If it's sitting reasonably flush, and looks okay, then the issue you need to address is safety. Take a 2-ft piece of wire, and wrap one end through a screw-hole in the grate, and the other end through a screw-hole in the ductwork. Now, no matter what the screws do, it will never fall on your bed. The most it will do is swing precariously about a foot from the ceiling.
posted by aimedwander at 11:56 AM on September 4 [1 favorite]


You want to leave it accessible in case you need to remove it, so even if you could easily stick stuff to drywall it might not be the best idea.

One side screws into the ceiling just fine, right? What I would do is unscrew the thing, bolt a c bracket the width of the ceiling material (like this probably?) to the loose side through that screw hole, lip it over the ceiling drywall piece it's supposed to attach to, then securely screw in the other side.

(Because it sounds to me like there is no actual ceiling part to drive the screw through on that side...if the screw hole itself is just too big, do what bondcliff suggests.)
posted by phunniemee at 11:56 AM on September 4 [1 favorite]

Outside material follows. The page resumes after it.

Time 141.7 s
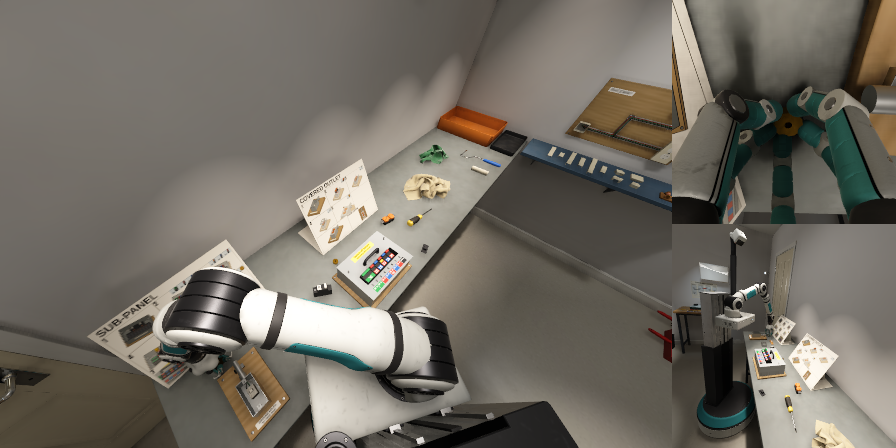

Get a strip of wood an inch or two longer than the size of the hole, and make a little pilot hole halfway along. Place this strip above the missing screw-hole so that it rests on the drywall at each end. Then you can screw through the grate hole into the wood. This will pull the grate tightly up to the ceiling with no danger of the thing falling down.
posted by pipeski at 12:02 PM on September 4


Those registers have two screws, one on each side. If the other side's screwed in properly (get on a ladder or your bed and tug on the register gently to see), it won't fall. It might look wobbly, but if you're not mechanically inclined enough to put a properly-angled screw through the side with an apparently ineffective screw, I wouldn't worry about doing any of the other things people are suggesting. It's not going to fall on you.
posted by resurrexit at 12:07 PM on September 4


I can't fathom needing to remove this grate. It hasn't been removed in 20 years.

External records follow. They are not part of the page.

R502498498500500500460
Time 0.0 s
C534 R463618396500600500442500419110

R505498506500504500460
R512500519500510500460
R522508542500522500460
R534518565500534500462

brainmouse is right - it's impossible to use an anchor or anything. The edge of drywall that the screw was dubiously screwed into has disintegrated into drywall dust over the years.

The grate leads to a metal duct, there is no access to joists. I can't put anything across the hole (a la pipeski) because the hole is exactly the size of the duct.

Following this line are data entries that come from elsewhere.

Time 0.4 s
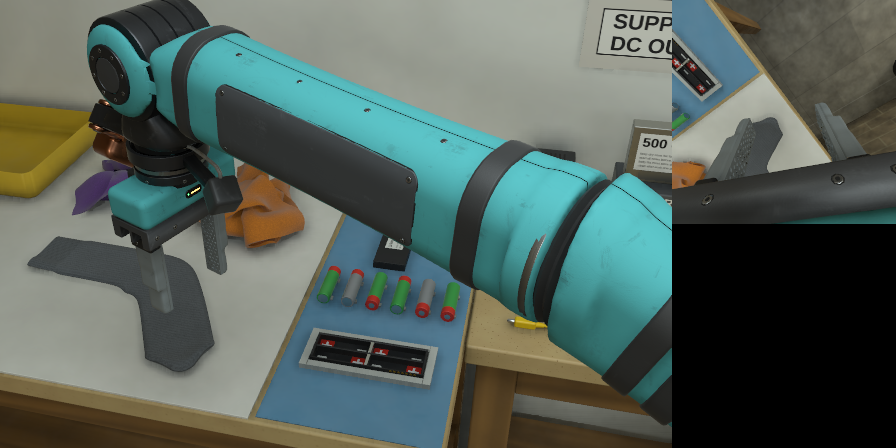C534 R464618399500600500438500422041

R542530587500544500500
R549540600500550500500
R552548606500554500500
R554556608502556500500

I wouldn't worry about this whole situation, really, except the gap seems to be getting bigger and either hot or cold air is being pushed through the grate at a fairly strong gust-factor, off and on (as the heat/AC cycles), 300 days a year or so. I have no real confidence in the integrity of the second screw.

Since I am not (a) very handy (b) interested in doing intensive over-my-head repairs while standing on my bed, I'm still holding out hope for a sticky solution...
posted by nkknkk at 1:35 PM on September 4


sugru is definitely not going to work for this task.

If there's a stud on the crumbly side anywhere nearby, you could always get a really long screw and screw it at an angle. That's probably the easiest solution.

Another easy solution is to just take off the grate. Ugly, but easy. A temporary fix until you get something better?

Since you want a sticky solution, I think gorilla tape would do the job - it's like uber duct tape. Take the grate off, clean the back of it really well with rubbing alcohol so the tape can stick (and the side of the duct), tape the backside of the grate to the duct on the side that's messed up, and screw the screw back in on the other side. If you're careful it shouldn't be noticeable from the front.
posted by zug at 3:29 PM on September 4


String/rope is another possibility if there's something to tie it to anywhere around.
posted by zug at 3:31 PM on September 4


If there's a duct, the grate should screw to that, not the drywall. Look closely and see if there is a metal flange on the duct for a screw to screw into. Can you just tighten that screw that's up there now? Are you sure it hasn't just vibrated loose over the years and is still screwed into something solid and just needs to be tightened?

If it is just screwed into the drywall and the drywall has crumbled away over the years, just drill a hole through the flange where there is solid drywall underneath and screw it in there.